Scientists Fear Leaping Carp to Invade U.S. Great Lakes

Fish that leap into passing boats may be a fisherman's fantasy, but scientists fear that hyperactive Asian carp will reach the Great Lakes, devour the base of the food chain and spoil drinking water for 40 million people.

CHICAGO — Fish that leap into passing boats may be a fisherman's fantasy, but scientists fear that hyperactive Asian carp will reach the Great Lakes, devour the base of the food chain and spoil drinking water for 40 million people.

In less than a decade since escaping southern U.S. fish farms, the hardy and voracious carp have come to dominate sections of the Mississippi River and its tributaries.

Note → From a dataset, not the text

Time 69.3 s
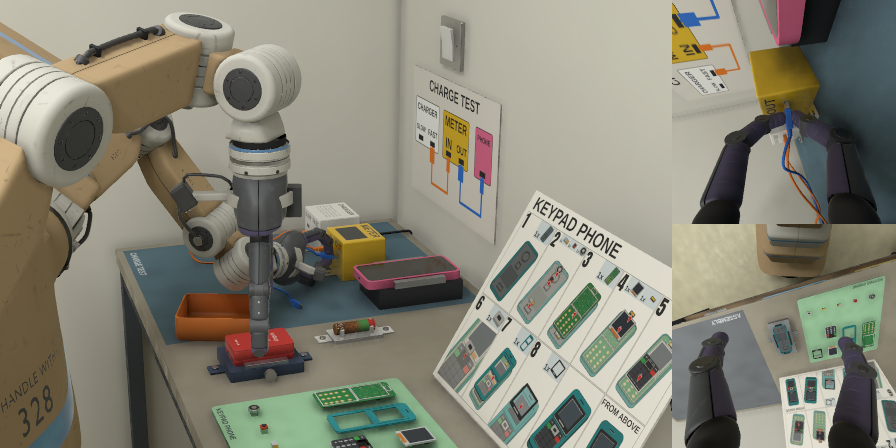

"It is a crisis," said Phil Moy of the University of Wisconsin and the government-affiliated water protection group Sea Grant. "We've seen some pretty significant adverse invaders in the Great Lakes. Right now, it's the carp, but what's around the corner?"

The leaping fish are silver carp that jump haphazardly when alarmed by passing boats and have injured boaters, some of whom have taken up garbage can lids as shields.

The only barriers between dense populations of silver and bighead carp -- two closely related Asian carp species -- and the world's largest collective body of fresh water are a few miles of waterway and a little-tested underwater electrical field spanning a canal near Chicago.

The idea of adding a few more varieties of fish to the Great Lakes -- which have been abused by polluters, overfished, invaded by scores of unwanted species and repopulated with nonnative fish to eat invaders and please anglers -- would not appear catastrophic in light of the range of global environmental crises.

But scientists believe the carp, which escaped lagoons in Arkansas during late 1990s flooding, could set off an ecological collapse in the lakes, ruining the primarily recreational $5 billion fishery and posing a threat to water quality for millions of people.

"With invasive pest species, we can't turn back the clock, the lakes will be altered for good," said Cameron Davis of the group Alliance for the Great Lakes. "Not only do invasive species unravel the food web they also fool public perception: The lakes look cleaner because the food has been stripped out."

Carp that can grow to 100 pounds filter huge amounts of water, consuming 40 percent of their body weight per day in microscopic plant and animal life that form the foundation of the aquatic food chain. The loss of this food relied on by crayfish and smaller fish such as alewifes, sculpins and perch would in turn eliminate the prey for popular game fish such as salmon, trout and bass.


Lake water would become less cloudy, allowing sunlight to penetrate to greater depths and enhancing algae growth, some of which emit toxins that can cause itchiness, illness and even death. Varieties of toxic blue-green algae already hold an ecological advantage because they are avoided by the zebra mussel, another prolific Great Lakes invader that filters out plankton.

Lake Saint Clair, which connects Lakes Erie and Huron, is sometimes choked with algae that tangles up boat props and swimmers, and algae blooms have fouled Green Bay off Lake Michigan.

A few weeks each summer, bacteria that consume rotting algae lend a swampy taste to treated lake water. Rare bacteria outbreaks have fouled the lakes and made people sick, though advanced treatment systems have proven largely effective.

The dire consequences from the carp's arrival may serve another purpose: publicizing the global issue of invasive species that cost hundreds of billions of dollars to fight.

Public outrage that followed the Cuyahoga River catching fire in Cleveland in 1969 spurred passage of the Clean Water Act.

Many ecologists have concluded the Great Lakes and Mississippi River watersheds need to be separated permanently.

The temporary electric barrier -- a $9 million replacement is under construction -- guards a man-made channel that at the turn of the last century was dug to link the lakes and the Mississippi and to reverse the flow of the Chicago River, sending Chicago's sewage inland instead of out into the lake where it fouled the city's water supply.

"The electric barrier is crude but it's the best thing we have now," said ecologist David Lodge of Notre Dame University. "The irony is the barrier was first proposed to keep round gobies (another fish invader in the Great Lakes) from colonizing the Mississippi River watershed, but by the time the barrier was built they had already passed it. Now the motivation is to keep the carp from coming from the other direction."

Because many harmful invaders, though not the carp, arrived in ballast water dumped in Great Lakes ports by ocean vessels, one audacious proposal is to bar ocean vessels from the lakes.

But such a drastic approach has drawn howls of protest from shipping interests, who instead are pursuing a foolproof method of killing the creatures that hitchhike in ballast water.

International cargo, which is mostly imported steel and exported grain, carried by ocean-going vessels represents one-quarter of the 200 million tonnes shipped on the Great Lakes yearly, but as much as two-thirds of its value.

A new species arrives in the lakes about every nine months. A few are introduced by fisherman dumping bait or aquarium owners setting animals loose. Illinois enacted a ban on transporting live carp out of fear of a Buddhist tradition that calls for setting one fish free for each one eaten.

Lake watchers had a scare in 2004 when a Chicago fisherman caught a Northern snakehead, but no other examples have turned up of the voracious fish that can wriggle across land.